Step 1: Data Profiling — Understanding the Dataset

The first step in any data-cleaning process is to assess data quality. Our goal here is to truly understand our dataset, not just skim the surface. We want to grasp the nuances, get to know the different attributes, examine the data, and ultimately chart our course for the next steps.

Diving directly into large CSV or Excel files, especially for large datasets can be overwhelming. That’s where Python code comes to the rescue, making our lives much simpler.

To perform data profiling you can either use a dedicated profiling library, OR you can write custom Python code to gain insights into the dataset.
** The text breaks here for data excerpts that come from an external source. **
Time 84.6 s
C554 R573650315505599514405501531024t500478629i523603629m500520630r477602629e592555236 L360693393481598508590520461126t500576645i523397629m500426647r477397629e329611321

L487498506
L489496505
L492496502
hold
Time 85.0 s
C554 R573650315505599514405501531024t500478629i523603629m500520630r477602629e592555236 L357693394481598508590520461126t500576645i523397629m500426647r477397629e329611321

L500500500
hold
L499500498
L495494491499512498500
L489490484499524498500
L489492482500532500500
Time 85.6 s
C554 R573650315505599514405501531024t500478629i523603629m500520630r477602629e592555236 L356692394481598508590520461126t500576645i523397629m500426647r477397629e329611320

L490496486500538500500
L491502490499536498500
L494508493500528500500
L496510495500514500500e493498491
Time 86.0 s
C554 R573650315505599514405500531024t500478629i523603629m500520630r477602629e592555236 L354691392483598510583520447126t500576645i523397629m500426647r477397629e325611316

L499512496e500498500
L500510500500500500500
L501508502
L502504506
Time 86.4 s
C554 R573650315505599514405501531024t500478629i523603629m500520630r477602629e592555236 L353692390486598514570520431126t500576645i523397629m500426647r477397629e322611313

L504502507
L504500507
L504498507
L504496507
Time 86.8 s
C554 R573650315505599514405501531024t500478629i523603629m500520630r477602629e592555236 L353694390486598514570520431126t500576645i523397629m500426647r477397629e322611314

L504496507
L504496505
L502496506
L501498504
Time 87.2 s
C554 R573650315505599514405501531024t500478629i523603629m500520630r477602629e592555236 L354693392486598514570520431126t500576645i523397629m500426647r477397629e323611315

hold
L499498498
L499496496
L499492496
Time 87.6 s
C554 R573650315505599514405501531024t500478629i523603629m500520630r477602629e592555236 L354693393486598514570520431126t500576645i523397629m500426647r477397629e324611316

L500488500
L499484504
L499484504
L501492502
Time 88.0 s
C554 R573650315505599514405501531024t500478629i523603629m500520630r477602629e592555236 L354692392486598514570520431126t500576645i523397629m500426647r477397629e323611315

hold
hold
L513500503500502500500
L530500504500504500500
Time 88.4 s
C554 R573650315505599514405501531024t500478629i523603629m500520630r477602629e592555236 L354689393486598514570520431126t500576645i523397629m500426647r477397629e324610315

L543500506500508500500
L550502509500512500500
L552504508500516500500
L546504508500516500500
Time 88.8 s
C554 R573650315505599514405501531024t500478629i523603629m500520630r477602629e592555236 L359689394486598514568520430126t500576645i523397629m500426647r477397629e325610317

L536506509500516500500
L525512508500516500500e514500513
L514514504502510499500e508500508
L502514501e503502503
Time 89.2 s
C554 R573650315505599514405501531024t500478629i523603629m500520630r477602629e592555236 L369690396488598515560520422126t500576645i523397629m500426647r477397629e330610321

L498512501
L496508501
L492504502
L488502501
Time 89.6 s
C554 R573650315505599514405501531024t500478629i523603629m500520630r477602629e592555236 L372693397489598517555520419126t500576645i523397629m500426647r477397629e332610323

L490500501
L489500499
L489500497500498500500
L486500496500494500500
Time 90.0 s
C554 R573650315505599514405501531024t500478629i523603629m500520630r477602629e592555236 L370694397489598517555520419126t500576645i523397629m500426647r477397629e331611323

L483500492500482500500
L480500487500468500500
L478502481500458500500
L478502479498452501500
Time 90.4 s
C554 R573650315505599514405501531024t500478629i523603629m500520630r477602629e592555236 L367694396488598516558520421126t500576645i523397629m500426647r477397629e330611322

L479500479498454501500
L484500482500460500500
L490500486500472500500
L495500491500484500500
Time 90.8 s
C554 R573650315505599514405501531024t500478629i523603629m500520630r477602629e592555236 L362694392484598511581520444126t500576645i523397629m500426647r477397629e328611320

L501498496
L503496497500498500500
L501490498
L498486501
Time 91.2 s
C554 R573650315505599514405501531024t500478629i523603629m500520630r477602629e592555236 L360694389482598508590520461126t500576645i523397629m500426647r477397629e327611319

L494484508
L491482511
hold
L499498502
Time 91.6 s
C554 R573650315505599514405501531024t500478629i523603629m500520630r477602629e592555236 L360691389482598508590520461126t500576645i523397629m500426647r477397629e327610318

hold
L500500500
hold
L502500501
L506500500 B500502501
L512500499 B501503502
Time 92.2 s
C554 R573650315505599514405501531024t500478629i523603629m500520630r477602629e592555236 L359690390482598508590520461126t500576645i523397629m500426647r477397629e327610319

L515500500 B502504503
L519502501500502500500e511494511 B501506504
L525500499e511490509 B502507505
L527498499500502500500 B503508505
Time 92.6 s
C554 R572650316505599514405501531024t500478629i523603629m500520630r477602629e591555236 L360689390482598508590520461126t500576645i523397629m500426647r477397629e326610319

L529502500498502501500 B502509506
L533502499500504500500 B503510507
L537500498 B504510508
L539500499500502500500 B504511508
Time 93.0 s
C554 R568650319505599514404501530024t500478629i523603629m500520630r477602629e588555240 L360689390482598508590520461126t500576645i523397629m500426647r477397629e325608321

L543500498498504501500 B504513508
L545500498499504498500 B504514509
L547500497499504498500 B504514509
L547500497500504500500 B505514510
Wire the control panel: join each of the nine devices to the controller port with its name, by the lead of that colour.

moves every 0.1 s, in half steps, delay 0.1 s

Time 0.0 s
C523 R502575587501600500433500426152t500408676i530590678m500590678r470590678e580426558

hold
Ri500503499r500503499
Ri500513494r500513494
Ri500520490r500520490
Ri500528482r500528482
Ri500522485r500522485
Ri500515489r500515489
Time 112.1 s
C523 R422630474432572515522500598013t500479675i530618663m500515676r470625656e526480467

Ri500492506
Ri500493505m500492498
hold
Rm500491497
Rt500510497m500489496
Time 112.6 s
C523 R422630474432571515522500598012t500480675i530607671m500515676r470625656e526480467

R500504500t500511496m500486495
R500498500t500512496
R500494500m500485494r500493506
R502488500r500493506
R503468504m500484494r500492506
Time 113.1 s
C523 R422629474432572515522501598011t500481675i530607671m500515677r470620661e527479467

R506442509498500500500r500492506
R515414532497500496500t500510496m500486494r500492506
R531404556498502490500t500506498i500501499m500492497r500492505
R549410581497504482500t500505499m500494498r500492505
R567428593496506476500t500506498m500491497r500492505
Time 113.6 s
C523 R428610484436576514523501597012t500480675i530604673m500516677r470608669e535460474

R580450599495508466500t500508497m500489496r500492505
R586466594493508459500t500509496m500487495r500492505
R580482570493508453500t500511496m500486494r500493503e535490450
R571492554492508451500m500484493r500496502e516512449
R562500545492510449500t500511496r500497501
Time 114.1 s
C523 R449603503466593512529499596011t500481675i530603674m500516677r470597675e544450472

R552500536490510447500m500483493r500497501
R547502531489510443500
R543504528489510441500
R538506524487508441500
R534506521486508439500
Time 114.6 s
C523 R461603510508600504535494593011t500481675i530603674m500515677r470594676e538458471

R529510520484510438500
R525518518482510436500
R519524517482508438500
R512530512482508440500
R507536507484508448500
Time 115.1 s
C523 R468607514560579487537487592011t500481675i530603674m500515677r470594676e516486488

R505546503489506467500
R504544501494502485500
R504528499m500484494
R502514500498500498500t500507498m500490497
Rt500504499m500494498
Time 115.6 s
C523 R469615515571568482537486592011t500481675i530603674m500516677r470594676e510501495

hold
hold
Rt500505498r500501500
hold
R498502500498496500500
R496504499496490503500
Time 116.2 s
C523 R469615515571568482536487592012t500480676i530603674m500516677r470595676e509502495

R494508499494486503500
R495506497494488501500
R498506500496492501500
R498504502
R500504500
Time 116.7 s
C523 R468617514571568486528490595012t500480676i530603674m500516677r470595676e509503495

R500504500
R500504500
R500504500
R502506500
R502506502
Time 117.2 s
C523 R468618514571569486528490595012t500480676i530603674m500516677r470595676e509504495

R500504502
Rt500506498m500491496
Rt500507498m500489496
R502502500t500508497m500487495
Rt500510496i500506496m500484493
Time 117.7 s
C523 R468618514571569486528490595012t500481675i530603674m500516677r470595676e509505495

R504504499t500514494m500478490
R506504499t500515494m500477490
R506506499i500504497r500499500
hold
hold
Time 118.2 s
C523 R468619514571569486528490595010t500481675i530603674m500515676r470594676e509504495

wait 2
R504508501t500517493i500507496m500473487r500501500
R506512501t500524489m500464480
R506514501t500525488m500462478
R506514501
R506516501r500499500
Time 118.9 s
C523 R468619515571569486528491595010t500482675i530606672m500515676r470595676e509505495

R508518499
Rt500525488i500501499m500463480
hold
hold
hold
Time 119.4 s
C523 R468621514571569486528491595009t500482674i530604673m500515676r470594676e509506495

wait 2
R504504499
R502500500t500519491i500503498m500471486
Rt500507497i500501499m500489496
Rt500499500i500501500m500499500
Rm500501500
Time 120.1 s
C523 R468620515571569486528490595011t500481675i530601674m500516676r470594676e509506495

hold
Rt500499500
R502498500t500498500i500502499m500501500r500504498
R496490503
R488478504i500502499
Let’s start with the custom code first.

#Get an overview of the dataset
df.info()

#Get the summary statistics for numerical columns, remeber the categorical values are not shown here
df.describe()

#Find the missing or null values in each column
df.isnull()

#Data types of columns
df.dtypes

#Correlation matrix to find close correlation between columns
df.corr()

While the custom code is a great way to start profiling, personally, I like using the existing Pandas Profiling library to make my life a tad bit easier.

import pandas as pd
import pandas_profiling as pp

df = pd.read_excel("QVI_transaction_data.xlsx")
profile = df.profile_report(title='Data Preprocessing Report')
profile.to_file("TransactionEADReport.html")

This code simplifies the process significantly. The resulting HTML file contains all the crucial details you require. All it takes is a thorough read-through to comprehend the next steps. Pay attention to missing, inaccurate, or invalid data.

In the Quantium case, several key discoveries were made based on the profiling report:

  • No missing or Null values were found
  • Incorrect data formats were identified
  • The product name column didn’t seem correct as per the directions mentioned in the case
  • Outliers were detected in the Total Sales column

Based on these insights we outline the next steps to be completed for data cleaning.

Step 2: Standardizing Date Formats

One common issue is inconsistent date formats. We convert the ‘DATE’ column to a standard format, ensuring uniformity in the dataset.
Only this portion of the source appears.